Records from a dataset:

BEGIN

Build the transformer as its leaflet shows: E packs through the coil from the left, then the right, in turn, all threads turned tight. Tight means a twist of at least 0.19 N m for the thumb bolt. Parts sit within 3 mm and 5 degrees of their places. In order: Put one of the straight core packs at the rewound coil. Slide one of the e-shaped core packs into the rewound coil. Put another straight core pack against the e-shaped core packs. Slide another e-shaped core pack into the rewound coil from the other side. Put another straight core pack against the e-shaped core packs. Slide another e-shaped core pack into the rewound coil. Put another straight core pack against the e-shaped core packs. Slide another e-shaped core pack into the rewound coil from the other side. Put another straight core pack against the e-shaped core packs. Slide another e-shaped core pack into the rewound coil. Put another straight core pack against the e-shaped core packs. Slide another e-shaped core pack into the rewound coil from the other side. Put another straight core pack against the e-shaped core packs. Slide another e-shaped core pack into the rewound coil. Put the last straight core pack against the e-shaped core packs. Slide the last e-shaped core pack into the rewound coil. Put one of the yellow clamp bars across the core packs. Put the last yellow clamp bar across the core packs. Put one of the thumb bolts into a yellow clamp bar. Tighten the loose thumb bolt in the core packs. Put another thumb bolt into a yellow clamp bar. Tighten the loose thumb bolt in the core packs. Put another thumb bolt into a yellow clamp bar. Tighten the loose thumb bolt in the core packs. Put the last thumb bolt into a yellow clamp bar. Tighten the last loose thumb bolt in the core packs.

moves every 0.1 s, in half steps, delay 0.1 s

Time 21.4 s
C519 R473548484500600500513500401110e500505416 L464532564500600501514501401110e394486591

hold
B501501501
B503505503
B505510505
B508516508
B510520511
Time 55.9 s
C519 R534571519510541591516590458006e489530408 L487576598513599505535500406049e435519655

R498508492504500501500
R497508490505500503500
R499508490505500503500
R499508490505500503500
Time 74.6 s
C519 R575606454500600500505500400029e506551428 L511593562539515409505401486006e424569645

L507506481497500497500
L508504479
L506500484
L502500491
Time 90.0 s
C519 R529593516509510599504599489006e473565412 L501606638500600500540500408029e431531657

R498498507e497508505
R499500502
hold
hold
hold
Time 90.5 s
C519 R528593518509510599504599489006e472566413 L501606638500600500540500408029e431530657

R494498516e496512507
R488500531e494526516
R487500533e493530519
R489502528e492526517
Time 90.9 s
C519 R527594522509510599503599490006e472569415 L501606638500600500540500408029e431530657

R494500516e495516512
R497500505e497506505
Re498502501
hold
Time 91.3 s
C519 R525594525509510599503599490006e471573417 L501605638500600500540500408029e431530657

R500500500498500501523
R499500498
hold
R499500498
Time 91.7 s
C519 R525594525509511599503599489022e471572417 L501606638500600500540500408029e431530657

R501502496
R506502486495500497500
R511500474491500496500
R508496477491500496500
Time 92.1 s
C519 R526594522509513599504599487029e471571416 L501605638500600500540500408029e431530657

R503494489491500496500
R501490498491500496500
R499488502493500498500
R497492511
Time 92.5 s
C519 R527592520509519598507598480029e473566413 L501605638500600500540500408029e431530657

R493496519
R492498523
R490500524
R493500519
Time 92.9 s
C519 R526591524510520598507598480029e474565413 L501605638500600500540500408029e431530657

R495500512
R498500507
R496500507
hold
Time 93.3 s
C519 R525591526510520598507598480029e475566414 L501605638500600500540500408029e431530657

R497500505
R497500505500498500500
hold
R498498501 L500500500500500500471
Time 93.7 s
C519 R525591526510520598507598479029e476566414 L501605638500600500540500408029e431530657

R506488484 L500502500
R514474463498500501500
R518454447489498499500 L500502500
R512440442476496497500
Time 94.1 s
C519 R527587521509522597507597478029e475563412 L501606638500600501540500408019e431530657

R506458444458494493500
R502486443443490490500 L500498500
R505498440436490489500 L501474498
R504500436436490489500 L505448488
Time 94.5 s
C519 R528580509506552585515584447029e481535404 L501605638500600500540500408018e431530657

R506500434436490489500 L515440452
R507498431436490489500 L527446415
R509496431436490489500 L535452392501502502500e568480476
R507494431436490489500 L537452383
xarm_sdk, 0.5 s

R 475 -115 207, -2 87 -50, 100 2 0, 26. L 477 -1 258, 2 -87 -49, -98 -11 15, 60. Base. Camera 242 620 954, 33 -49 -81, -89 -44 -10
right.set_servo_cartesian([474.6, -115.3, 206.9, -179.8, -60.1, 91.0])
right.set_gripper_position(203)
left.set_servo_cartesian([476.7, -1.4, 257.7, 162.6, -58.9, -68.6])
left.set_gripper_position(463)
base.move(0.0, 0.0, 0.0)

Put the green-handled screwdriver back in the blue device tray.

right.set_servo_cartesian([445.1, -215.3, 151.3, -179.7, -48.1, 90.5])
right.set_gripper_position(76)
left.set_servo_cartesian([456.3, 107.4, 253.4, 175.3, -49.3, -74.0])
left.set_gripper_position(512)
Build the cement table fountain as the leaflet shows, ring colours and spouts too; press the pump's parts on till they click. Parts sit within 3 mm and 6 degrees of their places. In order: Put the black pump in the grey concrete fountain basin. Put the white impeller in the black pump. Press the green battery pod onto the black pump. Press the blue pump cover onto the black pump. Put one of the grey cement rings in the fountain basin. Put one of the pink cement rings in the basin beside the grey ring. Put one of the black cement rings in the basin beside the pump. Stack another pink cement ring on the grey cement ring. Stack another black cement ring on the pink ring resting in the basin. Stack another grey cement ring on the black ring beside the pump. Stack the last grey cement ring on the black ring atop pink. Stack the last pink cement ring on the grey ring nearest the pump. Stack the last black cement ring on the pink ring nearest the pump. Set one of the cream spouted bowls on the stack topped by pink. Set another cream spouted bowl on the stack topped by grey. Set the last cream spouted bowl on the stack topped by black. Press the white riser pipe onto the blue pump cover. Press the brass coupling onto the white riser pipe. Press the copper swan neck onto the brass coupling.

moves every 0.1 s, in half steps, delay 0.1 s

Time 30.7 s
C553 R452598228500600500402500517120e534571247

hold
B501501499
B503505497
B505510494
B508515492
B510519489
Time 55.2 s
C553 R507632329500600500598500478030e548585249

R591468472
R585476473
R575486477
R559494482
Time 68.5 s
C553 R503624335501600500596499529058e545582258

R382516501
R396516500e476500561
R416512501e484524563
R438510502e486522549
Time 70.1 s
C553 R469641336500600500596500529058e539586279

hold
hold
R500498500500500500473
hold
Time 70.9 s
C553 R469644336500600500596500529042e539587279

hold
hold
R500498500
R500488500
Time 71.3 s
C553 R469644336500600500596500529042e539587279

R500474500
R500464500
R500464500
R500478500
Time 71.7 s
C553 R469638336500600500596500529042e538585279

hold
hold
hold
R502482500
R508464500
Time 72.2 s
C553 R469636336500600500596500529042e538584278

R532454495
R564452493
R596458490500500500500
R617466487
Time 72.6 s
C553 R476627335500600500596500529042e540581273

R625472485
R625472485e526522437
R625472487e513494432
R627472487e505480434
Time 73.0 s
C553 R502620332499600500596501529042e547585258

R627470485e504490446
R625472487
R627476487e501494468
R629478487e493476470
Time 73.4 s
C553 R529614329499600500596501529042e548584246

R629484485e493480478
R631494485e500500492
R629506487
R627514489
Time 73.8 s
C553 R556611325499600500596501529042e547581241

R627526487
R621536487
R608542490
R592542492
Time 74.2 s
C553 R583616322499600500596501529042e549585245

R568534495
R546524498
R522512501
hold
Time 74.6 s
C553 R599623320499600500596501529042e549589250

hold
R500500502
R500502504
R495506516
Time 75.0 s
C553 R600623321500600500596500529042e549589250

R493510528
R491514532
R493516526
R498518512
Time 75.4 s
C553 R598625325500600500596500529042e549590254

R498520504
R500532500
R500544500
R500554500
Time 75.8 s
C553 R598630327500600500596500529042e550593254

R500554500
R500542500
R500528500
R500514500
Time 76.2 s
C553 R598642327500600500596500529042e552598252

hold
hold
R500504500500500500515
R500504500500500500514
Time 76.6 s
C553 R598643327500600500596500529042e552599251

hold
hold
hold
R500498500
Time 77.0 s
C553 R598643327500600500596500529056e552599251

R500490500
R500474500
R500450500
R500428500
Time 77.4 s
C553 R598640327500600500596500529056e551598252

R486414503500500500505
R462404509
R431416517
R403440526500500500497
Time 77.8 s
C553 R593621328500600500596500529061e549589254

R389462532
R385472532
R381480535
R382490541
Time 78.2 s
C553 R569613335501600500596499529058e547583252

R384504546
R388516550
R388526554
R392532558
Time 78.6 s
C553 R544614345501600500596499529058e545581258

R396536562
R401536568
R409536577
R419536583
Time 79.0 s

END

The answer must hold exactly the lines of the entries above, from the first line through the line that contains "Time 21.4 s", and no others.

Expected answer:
Build the transformer as its leaflet shows: E packs through the coil from the left, then the right, in turn, all threads turned tight. Tight means a twist of at least 0.19 N m for the thumb bolt. Parts sit within 3 mm and 5 degrees of their places. In order: Put one of the straight core packs at the rewound coil. Slide one of the e-shaped core packs into the rewound coil. Put another straight core pack against the e-shaped core packs. Slide another e-shaped core pack into the rewound coil from the other side. Put another straight core pack against the e-shaped core packs. Slide another e-shaped core pack into the rewound coil. Put another straight core pack against the e-shaped core packs. Slide another e-shaped core pack into the rewound coil from the other side. Put another straight core pack against the e-shaped core packs. Slide another e-shaped core pack into the rewound coil. Put another straight core pack against the e-shaped core packs. Slide another e-shaped core pack into the rewound coil from the other side. Put another straight core pack against the e-shaped core packs. Slide another e-shaped core pack into the rewound coil. Put the last straight core pack against the e-shaped core packs. Slide the last e-shaped core pack into the rewound coil. Put one of the yellow clamp bars across the core packs. Put the last yellow clamp bar across the core packs. Put one of the thumb bolts into a yellow clamp bar. Tighten the loose thumb bolt in the core packs. Put another thumb bolt into a yellow clamp bar. Tighten the loose thumb bolt in the core packs. Put another thumb bolt into a yellow clamp bar. Tighten the loose thumb bolt in the core packs. Put the last thumb bolt into a yellow clamp bar. Tighten the last loose thumb bolt in the core packs.

moves every 0.1 s, in half steps, delay 0.1 s

Time 21.4 s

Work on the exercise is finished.